Consequently, 29 journalism lecturers drawn from five public universities have been trained by Science Africa as SoJo educators in collaboration with SJN SoJo Educator program.

Science Africa and Nigeria Health Watch teams during the IJF panel in Perugia, Italy

Mr. Chibuike’s presentation observed that the growth of SoJo in Nigeria is organic, resulting in a network effect. Many newsrooms are showing interest and the ones they have worked with are taking ownership to help spread the practice of SoJo.

Like Science Africa, Nigeria Health Watch is also training the next generation of journalists/ storytellers. They are going into schools to train educators and journalism students on SoJo. As a result, others are reaching out to them for the training.

Across Nigeria, they have trained over 1000 people on the practice of SoJo and produced over 250 stories.

To summarize the discussions, Mr. Otunge outlined eight key points about SoJo. He said that SoJo is changing journalism model  and stories focus to who did or is doing what, where, how and with what effect instead of who said what where and with what effect.

He noted that  SoJo stories are positively changing behavior of audiences and leads to action instead of merely informing them about problems. Also, that SoJo stories creates hope and confidence (the I-can-do-it-effect) rather than fear and helplessness among audiences which leads to paralysis and dependency syndrome.

Mr. Otunge said SoJo leads to policy change, implementation or revision and behavior change among policy makers and technocrats.

He added in his summary that SoJo completes the story thereby making journalism a true reflection of a society/community because it goes beyond finger pointing and shouting fire to include effective responses to societal challenges and the limitations of those solutions.

Mr Otunge during the panel discussions

Mr. Otunge noted that leading media outlets like BBC, CNN and Aljazeera have all adopted the SoJo approach in their report about issues in Africa, such as what the people are doing to mitigate climate change, energy crisis, food insecurity and health challenges.

The 2023 IJF attracted hundreds of participants from all the four corners of the world. It covered a wide array of topics ranging from climate change reporting, data journalism, artificial intelligence, legal protection for journalists and gender, diversity, equity and inclusion to  media funding, investigative journalism, whistle blowing, journalist safety and wellbeing, disinformation, collaborative journalism among others.

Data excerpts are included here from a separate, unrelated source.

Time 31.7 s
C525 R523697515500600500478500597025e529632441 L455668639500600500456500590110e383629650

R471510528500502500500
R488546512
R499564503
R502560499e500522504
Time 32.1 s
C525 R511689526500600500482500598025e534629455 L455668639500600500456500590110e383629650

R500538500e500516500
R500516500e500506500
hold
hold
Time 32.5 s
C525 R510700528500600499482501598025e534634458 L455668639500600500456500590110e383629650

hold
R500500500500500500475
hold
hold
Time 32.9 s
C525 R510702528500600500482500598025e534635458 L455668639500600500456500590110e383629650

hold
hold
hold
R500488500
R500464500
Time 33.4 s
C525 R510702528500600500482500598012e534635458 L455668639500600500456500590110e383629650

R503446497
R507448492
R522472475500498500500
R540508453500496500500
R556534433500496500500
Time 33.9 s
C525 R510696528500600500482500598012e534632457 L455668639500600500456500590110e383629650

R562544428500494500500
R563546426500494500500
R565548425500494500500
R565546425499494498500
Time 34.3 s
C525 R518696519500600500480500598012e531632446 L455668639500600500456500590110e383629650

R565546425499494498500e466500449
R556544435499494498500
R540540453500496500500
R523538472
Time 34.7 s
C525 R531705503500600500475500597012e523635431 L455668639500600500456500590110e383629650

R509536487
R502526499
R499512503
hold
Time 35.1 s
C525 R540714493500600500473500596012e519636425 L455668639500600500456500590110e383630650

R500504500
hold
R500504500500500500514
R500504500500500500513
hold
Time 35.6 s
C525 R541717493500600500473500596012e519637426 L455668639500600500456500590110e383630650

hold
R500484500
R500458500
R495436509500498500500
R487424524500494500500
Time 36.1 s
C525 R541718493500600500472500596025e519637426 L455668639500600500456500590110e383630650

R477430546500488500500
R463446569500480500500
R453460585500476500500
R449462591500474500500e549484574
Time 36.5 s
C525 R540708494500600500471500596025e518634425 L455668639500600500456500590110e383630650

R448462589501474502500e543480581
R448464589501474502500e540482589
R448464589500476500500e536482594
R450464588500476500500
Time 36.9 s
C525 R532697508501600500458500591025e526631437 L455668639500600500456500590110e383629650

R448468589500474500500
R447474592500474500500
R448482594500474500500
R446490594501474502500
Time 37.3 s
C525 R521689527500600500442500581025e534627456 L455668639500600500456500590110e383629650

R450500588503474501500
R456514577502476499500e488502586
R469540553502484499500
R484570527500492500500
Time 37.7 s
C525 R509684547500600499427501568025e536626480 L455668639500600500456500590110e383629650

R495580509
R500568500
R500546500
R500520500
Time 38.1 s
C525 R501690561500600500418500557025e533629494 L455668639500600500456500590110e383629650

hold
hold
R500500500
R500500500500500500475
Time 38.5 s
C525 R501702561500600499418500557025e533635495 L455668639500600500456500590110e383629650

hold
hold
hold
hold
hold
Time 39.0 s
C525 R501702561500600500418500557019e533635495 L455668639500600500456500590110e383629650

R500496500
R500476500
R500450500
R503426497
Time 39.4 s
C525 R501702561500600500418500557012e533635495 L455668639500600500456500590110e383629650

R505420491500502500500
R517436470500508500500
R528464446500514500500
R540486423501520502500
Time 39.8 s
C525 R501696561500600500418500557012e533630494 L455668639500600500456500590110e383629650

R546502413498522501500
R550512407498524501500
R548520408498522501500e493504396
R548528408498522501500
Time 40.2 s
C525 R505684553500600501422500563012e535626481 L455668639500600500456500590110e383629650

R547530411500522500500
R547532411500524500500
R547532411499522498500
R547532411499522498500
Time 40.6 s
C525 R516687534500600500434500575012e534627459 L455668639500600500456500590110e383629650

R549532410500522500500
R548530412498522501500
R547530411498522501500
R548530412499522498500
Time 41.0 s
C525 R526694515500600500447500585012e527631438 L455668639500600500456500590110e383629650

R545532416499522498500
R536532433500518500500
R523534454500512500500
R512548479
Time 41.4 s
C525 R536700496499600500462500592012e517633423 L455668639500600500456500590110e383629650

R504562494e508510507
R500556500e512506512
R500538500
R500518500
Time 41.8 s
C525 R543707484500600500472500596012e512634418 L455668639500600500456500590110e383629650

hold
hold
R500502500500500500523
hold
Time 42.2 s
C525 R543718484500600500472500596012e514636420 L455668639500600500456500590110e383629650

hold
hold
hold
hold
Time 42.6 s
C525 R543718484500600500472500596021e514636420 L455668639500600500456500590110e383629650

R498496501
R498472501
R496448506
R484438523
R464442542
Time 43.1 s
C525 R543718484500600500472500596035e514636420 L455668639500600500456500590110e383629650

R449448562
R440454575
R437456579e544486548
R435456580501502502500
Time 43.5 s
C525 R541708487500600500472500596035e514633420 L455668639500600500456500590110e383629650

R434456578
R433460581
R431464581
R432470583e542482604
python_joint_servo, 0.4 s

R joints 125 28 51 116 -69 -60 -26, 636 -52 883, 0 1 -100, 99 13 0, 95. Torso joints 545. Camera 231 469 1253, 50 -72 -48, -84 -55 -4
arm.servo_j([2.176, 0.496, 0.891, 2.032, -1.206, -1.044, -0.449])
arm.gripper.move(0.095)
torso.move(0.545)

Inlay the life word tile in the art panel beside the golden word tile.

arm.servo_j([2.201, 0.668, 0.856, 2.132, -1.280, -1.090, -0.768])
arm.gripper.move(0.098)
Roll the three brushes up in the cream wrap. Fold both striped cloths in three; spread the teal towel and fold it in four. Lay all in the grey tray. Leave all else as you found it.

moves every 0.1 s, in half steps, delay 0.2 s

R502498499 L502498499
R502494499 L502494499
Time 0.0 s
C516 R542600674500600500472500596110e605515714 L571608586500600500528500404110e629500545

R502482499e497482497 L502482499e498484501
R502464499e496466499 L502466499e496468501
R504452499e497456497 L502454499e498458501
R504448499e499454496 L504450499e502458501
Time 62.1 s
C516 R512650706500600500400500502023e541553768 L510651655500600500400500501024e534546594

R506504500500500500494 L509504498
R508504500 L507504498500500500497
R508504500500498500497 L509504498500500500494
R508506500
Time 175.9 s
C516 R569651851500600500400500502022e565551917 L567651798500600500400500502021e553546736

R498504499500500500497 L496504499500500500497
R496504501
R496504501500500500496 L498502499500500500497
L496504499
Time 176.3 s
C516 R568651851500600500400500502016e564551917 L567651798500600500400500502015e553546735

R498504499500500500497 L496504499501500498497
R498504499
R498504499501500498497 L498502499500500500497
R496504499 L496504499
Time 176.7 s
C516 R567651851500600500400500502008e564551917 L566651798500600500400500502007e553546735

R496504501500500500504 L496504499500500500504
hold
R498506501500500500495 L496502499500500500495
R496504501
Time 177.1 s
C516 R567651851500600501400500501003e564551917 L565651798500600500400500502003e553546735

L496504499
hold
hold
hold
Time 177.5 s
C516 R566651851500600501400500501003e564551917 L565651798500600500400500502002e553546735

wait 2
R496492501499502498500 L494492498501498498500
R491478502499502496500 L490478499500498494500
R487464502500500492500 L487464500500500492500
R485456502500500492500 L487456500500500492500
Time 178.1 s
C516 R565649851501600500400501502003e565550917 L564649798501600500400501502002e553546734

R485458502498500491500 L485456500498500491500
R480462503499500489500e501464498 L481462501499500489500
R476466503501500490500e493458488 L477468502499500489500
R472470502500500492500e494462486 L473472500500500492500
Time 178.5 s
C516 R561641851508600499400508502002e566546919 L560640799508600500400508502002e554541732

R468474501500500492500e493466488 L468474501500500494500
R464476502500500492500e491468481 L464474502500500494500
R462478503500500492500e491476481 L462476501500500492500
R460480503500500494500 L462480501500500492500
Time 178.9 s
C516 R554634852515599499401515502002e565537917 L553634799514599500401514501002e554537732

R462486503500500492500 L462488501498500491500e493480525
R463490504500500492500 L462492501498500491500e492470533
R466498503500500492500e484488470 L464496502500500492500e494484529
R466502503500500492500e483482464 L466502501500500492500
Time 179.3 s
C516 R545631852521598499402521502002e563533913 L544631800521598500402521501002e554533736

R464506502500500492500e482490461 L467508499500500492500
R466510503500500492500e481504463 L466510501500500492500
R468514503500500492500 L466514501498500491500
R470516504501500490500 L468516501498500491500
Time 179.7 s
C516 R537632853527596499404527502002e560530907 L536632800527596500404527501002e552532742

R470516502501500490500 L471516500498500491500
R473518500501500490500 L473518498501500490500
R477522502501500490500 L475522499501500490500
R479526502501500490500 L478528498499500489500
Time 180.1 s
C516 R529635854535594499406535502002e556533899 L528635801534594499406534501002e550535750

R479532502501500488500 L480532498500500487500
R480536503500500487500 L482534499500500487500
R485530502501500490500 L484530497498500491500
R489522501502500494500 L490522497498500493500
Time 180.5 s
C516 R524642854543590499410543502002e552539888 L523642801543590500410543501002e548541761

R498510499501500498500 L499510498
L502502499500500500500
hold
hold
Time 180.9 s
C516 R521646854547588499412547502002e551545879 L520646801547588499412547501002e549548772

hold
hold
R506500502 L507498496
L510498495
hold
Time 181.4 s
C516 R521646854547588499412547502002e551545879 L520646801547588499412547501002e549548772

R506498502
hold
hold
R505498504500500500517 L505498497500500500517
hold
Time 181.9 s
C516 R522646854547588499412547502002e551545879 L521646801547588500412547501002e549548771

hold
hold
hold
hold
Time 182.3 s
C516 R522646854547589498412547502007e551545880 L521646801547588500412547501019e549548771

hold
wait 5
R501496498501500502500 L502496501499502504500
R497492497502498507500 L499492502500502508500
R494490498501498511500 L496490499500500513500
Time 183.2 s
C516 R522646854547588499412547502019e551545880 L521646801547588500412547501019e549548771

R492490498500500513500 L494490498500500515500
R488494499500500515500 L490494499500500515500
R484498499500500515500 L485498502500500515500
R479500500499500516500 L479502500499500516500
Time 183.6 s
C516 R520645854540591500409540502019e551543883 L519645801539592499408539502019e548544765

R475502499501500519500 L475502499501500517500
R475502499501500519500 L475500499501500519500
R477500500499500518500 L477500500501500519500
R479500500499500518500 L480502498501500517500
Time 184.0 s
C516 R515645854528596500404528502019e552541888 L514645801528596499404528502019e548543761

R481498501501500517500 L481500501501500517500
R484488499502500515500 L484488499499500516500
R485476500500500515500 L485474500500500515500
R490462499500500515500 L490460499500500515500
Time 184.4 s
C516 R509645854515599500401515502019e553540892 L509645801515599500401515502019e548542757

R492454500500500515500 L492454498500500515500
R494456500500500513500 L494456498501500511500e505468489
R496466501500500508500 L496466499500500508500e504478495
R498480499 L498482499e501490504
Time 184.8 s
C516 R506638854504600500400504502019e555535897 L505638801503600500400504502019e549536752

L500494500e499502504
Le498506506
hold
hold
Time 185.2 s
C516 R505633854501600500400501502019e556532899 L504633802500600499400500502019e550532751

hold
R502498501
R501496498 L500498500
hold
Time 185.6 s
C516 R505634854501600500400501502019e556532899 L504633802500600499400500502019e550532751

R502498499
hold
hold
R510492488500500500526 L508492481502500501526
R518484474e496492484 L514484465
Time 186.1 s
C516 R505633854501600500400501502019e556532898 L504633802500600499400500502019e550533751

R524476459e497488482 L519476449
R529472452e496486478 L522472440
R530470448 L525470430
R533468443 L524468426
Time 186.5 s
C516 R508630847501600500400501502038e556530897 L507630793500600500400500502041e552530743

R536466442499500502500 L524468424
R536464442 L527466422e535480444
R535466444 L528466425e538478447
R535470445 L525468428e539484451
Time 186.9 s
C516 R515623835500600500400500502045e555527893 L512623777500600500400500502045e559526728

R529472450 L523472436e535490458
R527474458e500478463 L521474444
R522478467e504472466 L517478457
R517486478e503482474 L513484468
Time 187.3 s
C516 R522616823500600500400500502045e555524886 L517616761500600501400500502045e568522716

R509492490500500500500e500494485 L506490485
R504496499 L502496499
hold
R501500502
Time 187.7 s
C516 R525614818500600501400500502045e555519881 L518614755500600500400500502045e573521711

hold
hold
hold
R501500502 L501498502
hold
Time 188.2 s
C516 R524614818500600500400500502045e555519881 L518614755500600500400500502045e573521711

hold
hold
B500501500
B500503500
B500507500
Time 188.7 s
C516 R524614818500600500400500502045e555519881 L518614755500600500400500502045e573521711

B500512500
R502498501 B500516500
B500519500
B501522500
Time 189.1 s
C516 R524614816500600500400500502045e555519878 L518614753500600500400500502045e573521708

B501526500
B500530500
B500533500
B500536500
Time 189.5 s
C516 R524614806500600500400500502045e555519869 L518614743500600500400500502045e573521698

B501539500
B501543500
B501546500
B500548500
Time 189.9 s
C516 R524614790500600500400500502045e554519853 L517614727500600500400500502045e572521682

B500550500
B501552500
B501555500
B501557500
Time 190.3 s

The Africa SoJo Newsrooms capacity building project implemented by Science Africa (East Africa) and Nigeria Health Watch (Nigeria) with support from SJN has so far trained over 60 newsrooms in SoJo leading to production and publishing of hundreds of SoJo-based stories on development issues, including climate change, health, Covid-19, the environment, food & nutrition, and biodiversity since 2020. Some of the stories can be accessed through the SJN SoJo tracker.